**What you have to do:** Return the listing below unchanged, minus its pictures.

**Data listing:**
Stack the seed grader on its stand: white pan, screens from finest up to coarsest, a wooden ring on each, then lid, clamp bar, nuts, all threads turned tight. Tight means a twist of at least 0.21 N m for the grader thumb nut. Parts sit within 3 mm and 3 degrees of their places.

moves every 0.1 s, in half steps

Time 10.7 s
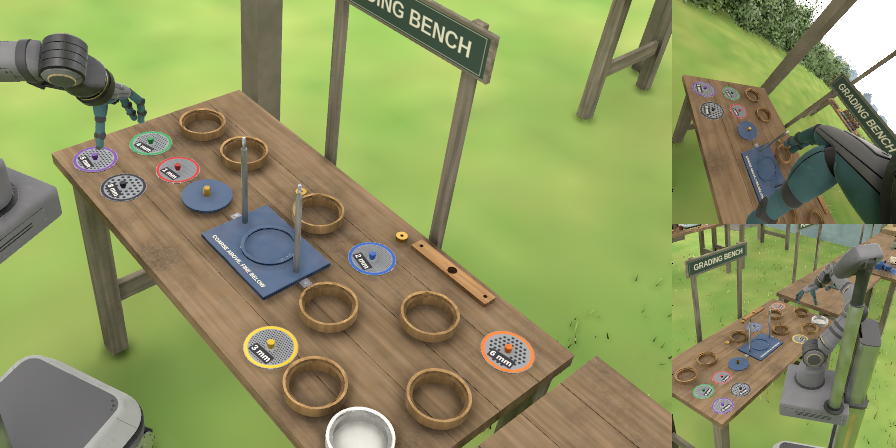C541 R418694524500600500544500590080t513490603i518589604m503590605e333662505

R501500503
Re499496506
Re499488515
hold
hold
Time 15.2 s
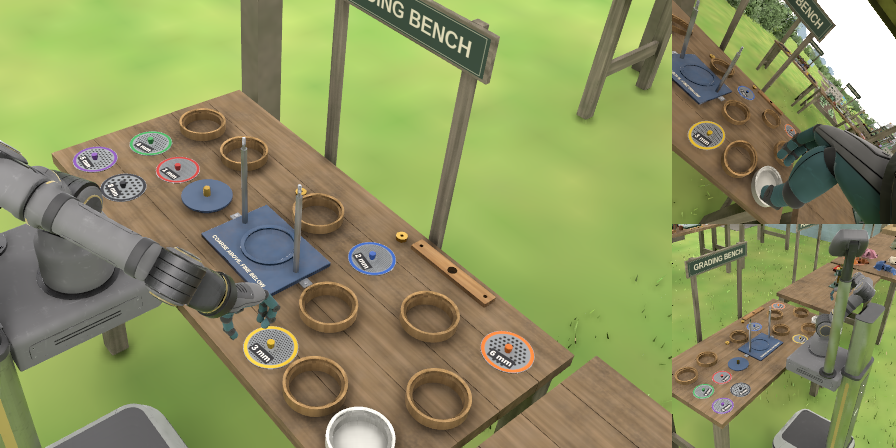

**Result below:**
Stack the seed grader on its stand: white pan, screens from finest up to coarsest, a wooden ring on each, then lid, clamp bar, nuts, all threads turned tight. Tight means a twist of at least 0.21 N m for the grader thumb nut. Parts sit within 3 mm and 3 degrees of their places.

moves every 0.1 s, in half steps

Time 10.7 s
C541 R418694524500600500544500590080t513490603i518589604m503590605e333662505

R501500503
Re499496506
Re499488515
hold
hold
Time 15.2 s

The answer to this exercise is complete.